Wenige Tage nach der offziellen Verkündung des Wechsels ihres Trainers Felix Magath zu Schalke 04 wirkte die Wolfsburger Abwehr, als wäre sie in Stuttgart auf Kurzurlaub. Immer wieder konnten die Stuttgarter Angreifer ungehindert auf den Wolfsburger Torwart Benaglio zulaufen. In der Offensive unterstrichen Grafite und Dzeko in einigen Szenen zwar ihre Torgefährlichkeit. Aber mit Gomez konnte an diesem Nachmittag kein anderer Profi mithalten. „Wir sind jetzt richtig gut dabei“, sagte Gomez. „Jetzt wollen wir auch die restlichen drei Spiele gewinnen und dann sehen, wofür das reicht.“ Es könnte die Meisterschaft sein. Gomez gab sich nach seinem Gala-Auftritt bescheiden. „Ich war da, wo ich sein musste“, sagte er. „Die Mannschaft hat hervorragend gearbeitet. Davon habe ich profitiert.“

Das schnellste Tor der Saison

Der 23 Jahre alte Stürmer war ständig in Bewegung, eroberte die Räume und war kaum vom Ball zu trennen. Sogar für die Defensive arbeitete der vor Ehrgeiz berstende Angreifer, einmal stellte er Dzeko nach langem Sprint in der Nähe der eigenen Eckfahne. Unmittelbar nach dem vierten Volltreffer nahm Trainer Babbel seinen besten Mann vom Feld, gönnte ihm ein Bad in der Menge, das ihn mit stehenden Ovationen entließ. Nach dem Abpfiff machte sich dann der ganze VfB zur Ehrenrunde auf, mit dem Mann im Mittelpunkt: Mario Gomez.
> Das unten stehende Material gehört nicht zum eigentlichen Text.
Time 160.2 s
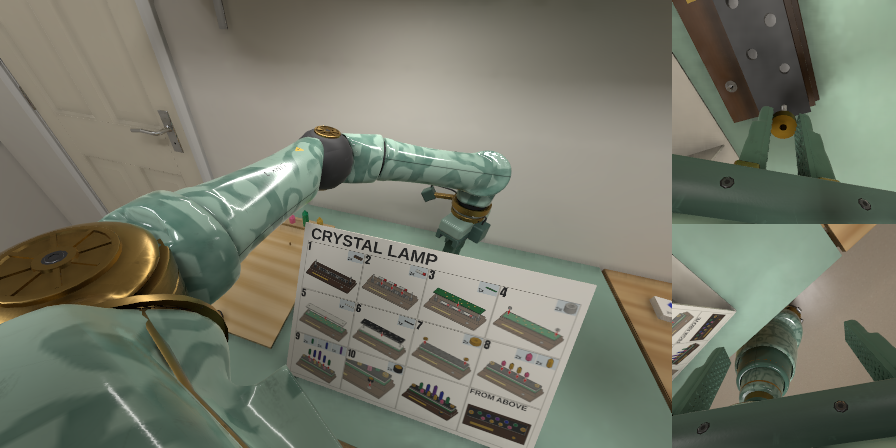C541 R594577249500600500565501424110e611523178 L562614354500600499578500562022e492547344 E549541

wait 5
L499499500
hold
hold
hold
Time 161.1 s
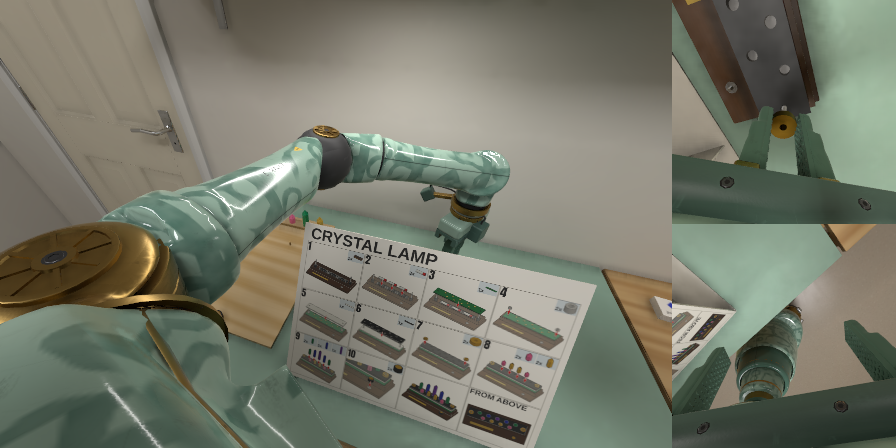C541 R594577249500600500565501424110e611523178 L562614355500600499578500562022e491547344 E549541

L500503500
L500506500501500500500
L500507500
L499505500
Welch ein Auftritt!

Irgendwie unterschätzten die Wolfsburger die Bedeutung des Anpfiffs von Schiedsrichter Kinhöfer. Sie nahmen es als Zeichen, so langsam mal zu beginnen, aber nicht als Startsignal für den Endspurt um die deutsche Fußballmeisterschaft. Sie schauten zu, als sich die Stuttgarter auf der rechten Seite den Ball zuspielten, beobachteten, wie Hilbert mit der Fußsohle den Ball auf Träsch zurücklegte, guckten verdutzt, als dessen Flanke auf dem Kopf von Gomez landete und sich der Ball dann in den Torwinkel senkte. 1:0 für den VfB nach 30 Sekunden: das schnellste Tor der Bundesliga-Saison spitzte den Titelkampf noch einmal richtig zu.
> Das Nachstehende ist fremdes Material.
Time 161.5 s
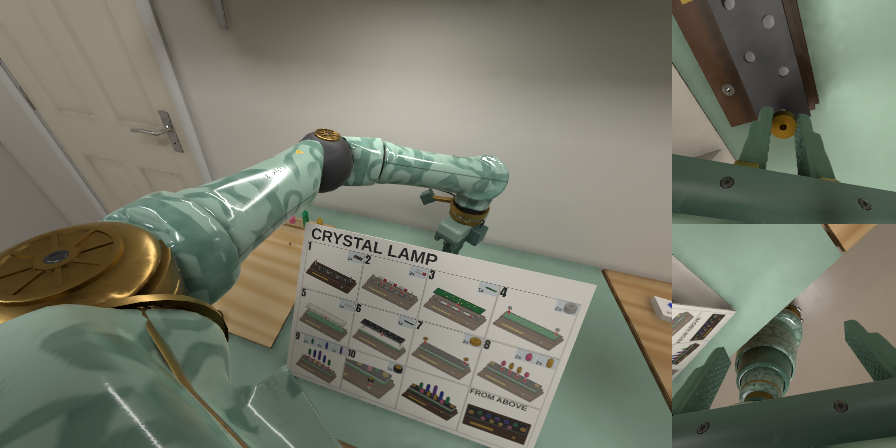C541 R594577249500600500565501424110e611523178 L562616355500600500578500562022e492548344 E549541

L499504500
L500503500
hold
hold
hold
Spaziergang auf der Strandpromenade

Gomez bejubelte seinen Treffer mit der Grandezza eines Toreros und machte sich kaum 100 Sekunden später auf den Weg, den Wolfsburgern den nächsten Stich zu versetzen. Doch statt Cacau in der Mitte den Ball vorzulegen, nahm der Nationalstürmer das Angebot des Wolfsburger Torwarts Benaglio an, den Ball aus spitzem Winkel ins lange Eck zu schieben. Benaglio hatte richtig spekuliert und wehrte den Schuss ab. Es sollte einer der wenigen Augenblicke bleiben, in denen Gomez nicht das Optimale leistete. Selbst dieser Schreckmoment weckte die Mannschaft von Trainer Magath nicht.
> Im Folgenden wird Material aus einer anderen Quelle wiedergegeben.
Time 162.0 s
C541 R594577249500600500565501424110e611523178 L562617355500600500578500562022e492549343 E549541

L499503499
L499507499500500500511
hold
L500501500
Der VfB durfte weiter durch das Mittelfeld spazieren als wäre es eine Strandpromenade - nur keine Unbequemlichkeiten für die Passanten. In der 20. Minute schien das Spitzenspiel schon entschieden. Cacau hatte den durchsichtigen Wolfsburger Versuch, eine Abseitsfalle zu stellen, durchschaut und sprintete durch die Abwehrkette. Hitzlsperger spielte den notwendigen Steilpass und Cacau musste den Ball nur noch auf Gomez weiterleiten, der zum 2:0 das leere Tor vor sich hatte. So leicht hatten sich die Stuttgarter es wohl nicht vorgestellt, noch einmal ins Meisterschaftsgeschehen eingreifen zu können.

Löcher in der Wolfsburger Abwehr

Doch es sollte ein wenig schwieriger werden. Die Wolfsburger begannen, den Nachweis zu erbringen, wieso sie an der Tabellenspitze stehen. Nach gutem Spielaufbau beförderte der VfL den Ball immer wieder erfolg versprechend in die Spitze, wo vor allem Dzeko aber auch Grafite ihre Torgefährlichkeit andeuteten. Das 1:2 durch Dzeko in der 36.Minute fiel schon nicht mehr überraschend. Nach einem Freistoß segelte VfB-Torwart Lehmann unter dem Ball durch und Dzeko nahm das Geschenk umstandslos an.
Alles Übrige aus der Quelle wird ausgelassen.